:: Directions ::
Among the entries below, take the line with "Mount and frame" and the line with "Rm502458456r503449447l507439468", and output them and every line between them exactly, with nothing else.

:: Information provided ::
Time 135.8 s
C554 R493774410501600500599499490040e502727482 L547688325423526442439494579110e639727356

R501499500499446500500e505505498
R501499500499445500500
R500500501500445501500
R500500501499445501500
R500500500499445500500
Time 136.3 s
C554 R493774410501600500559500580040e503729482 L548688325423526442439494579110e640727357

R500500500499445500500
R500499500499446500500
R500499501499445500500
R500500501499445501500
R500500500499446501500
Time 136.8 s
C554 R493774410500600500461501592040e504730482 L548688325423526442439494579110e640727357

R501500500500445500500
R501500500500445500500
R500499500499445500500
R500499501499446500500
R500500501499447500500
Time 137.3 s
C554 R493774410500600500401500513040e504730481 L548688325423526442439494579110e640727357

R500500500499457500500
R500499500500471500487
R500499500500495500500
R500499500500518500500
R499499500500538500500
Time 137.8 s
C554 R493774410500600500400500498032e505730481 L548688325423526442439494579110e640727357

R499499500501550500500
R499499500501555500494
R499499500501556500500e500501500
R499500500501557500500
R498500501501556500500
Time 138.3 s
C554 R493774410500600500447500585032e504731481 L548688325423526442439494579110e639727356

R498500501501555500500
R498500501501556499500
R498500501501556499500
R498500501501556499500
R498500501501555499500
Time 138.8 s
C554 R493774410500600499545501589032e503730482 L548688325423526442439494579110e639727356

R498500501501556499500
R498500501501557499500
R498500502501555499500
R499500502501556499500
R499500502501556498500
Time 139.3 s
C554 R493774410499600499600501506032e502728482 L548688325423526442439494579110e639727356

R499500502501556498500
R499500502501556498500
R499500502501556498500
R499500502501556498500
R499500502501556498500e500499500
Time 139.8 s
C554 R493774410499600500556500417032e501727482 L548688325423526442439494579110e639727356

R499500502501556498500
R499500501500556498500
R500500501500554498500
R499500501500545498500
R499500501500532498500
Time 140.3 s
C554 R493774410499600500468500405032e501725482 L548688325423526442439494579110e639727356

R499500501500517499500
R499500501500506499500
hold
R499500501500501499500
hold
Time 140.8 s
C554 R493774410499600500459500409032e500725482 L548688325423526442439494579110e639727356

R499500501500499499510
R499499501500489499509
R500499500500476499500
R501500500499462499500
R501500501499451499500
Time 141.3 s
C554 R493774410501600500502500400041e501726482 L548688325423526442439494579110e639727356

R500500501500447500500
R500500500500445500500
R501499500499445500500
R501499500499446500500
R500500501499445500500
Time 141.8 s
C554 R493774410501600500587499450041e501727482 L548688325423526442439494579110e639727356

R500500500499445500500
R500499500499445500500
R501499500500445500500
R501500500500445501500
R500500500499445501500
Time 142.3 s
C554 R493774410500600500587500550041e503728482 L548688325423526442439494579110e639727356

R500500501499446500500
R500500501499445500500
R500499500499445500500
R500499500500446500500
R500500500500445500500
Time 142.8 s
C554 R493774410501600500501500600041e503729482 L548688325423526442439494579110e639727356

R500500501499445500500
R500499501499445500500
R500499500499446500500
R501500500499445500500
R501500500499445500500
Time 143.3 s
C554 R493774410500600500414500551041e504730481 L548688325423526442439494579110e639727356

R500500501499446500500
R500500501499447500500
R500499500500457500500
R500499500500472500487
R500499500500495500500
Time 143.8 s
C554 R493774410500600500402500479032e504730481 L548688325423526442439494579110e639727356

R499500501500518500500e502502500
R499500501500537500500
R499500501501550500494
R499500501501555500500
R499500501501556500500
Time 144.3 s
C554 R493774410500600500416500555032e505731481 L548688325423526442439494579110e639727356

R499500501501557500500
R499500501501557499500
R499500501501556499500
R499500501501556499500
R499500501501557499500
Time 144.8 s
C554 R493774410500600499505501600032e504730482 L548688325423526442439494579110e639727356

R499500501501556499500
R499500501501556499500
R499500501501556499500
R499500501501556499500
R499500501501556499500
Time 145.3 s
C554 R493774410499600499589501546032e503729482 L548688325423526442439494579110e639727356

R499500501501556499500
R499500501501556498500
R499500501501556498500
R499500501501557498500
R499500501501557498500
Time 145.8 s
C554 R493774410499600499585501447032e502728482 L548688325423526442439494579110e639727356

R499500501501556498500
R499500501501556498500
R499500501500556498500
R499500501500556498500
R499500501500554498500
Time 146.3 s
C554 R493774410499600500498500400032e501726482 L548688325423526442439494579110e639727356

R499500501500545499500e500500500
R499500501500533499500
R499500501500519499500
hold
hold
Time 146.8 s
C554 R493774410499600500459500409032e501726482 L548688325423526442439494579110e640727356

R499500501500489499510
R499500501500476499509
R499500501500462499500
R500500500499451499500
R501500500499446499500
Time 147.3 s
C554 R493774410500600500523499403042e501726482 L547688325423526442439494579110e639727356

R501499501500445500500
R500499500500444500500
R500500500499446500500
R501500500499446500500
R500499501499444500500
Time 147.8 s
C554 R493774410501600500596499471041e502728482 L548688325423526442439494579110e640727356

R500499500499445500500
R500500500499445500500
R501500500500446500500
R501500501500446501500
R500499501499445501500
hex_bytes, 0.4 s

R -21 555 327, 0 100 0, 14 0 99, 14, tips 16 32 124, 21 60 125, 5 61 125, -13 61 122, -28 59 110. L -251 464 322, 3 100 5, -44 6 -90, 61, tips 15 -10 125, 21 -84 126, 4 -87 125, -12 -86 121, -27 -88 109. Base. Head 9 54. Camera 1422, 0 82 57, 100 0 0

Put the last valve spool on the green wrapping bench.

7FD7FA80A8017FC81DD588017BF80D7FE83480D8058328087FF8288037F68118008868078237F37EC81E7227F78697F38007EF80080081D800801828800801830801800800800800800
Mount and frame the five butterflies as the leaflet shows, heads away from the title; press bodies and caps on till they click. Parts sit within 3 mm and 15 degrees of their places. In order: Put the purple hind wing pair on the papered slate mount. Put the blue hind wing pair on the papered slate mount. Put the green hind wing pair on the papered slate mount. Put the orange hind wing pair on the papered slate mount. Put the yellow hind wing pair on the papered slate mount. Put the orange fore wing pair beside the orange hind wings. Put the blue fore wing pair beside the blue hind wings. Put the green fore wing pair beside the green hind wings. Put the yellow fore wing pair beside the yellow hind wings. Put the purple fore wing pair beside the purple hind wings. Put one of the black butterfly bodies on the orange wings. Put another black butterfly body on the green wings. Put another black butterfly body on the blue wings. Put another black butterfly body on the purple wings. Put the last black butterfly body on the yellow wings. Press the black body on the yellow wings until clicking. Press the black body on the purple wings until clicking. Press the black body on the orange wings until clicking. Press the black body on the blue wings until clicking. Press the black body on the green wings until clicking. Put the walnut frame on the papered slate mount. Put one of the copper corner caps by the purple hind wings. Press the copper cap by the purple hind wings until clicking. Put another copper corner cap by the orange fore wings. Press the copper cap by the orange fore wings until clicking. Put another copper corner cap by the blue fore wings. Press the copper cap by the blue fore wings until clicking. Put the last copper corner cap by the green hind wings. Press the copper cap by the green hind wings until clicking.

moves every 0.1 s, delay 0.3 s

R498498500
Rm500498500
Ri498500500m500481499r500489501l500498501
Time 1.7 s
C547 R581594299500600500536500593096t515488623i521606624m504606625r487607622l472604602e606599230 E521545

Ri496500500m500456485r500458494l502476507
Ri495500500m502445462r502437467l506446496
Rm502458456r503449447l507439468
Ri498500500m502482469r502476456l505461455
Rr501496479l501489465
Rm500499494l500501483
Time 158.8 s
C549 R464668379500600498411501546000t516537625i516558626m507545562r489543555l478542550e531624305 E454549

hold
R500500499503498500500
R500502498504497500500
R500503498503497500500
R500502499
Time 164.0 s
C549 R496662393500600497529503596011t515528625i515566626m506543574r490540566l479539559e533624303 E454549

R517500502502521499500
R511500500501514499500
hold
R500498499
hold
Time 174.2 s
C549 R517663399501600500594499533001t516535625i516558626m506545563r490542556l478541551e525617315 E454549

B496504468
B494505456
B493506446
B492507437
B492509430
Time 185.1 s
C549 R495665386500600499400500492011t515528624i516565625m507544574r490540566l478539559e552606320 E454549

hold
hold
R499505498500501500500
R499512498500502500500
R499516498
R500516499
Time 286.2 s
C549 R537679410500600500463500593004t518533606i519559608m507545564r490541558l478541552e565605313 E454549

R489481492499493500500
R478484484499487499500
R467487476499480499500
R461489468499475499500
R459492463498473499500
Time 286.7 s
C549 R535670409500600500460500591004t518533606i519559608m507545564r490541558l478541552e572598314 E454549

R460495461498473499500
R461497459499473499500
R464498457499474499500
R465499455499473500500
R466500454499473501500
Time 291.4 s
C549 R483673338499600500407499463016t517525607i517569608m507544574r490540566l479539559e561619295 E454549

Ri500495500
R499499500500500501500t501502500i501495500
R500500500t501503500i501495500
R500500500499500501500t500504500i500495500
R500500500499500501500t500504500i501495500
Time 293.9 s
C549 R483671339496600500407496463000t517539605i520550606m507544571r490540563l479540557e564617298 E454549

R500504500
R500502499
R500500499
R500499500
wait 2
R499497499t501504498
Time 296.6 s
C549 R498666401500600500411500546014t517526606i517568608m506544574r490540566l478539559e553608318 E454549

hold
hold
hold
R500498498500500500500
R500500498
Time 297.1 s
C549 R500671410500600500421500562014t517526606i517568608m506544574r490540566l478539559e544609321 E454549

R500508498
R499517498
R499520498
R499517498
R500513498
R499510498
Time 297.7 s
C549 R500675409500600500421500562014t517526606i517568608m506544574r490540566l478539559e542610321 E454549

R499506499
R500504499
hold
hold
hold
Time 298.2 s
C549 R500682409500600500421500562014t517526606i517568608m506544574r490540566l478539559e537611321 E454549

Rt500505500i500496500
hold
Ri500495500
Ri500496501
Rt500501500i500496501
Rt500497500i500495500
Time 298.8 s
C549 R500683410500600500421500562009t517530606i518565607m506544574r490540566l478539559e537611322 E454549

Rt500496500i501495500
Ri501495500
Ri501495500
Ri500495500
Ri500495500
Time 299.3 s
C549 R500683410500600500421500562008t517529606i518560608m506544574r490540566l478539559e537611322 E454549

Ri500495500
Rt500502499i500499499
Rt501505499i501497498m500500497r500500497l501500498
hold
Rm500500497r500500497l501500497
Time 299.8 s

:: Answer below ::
Mount and frame the five butterflies as the leaflet shows, heads away from the title; press bodies and caps on till they click. Parts sit within 3 mm and 15 degrees of their places. In order: Put the purple hind wing pair on the papered slate mount. Put the blue hind wing pair on the papered slate mount. Put the green hind wing pair on the papered slate mount. Put the orange hind wing pair on the papered slate mount. Put the yellow hind wing pair on the papered slate mount. Put the orange fore wing pair beside the orange hind wings. Put the blue fore wing pair beside the blue hind wings. Put the green fore wing pair beside the green hind wings. Put the yellow fore wing pair beside the yellow hind wings. Put the purple fore wing pair beside the purple hind wings. Put one of the black butterfly bodies on the orange wings. Put another black butterfly body on the green wings. Put another black butterfly body on the blue wings. Put another black butterfly body on the purple wings. Put the last black butterfly body on the yellow wings. Press the black body on the yellow wings until clicking. Press the black body on the purple wings until clicking. Press the black body on the orange wings until clicking. Press the black body on the blue wings until clicking. Press the black body on the green wings until clicking. Put the walnut frame on the papered slate mount. Put one of the copper corner caps by the purple hind wings. Press the copper cap by the purple hind wings until clicking. Put another copper corner cap by the orange fore wings. Press the copper cap by the orange fore wings until clicking. Put another copper corner cap by the blue fore wings. Press the copper cap by the blue fore wings until clicking. Put the last copper corner cap by the green hind wings. Press the copper cap by the green hind wings until clicking.

moves every 0.1 s, delay 0.3 s

R498498500
Rm500498500
Ri498500500m500481499r500489501l500498501
Time 1.7 s
C547 R581594299500600500536500593096t515488623i521606624m504606625r487607622l472604602e606599230 E521545

Ri496500500m500456485r500458494l502476507
Ri495500500m502445462r502437467l506446496
Rm502458456r503449447l507439468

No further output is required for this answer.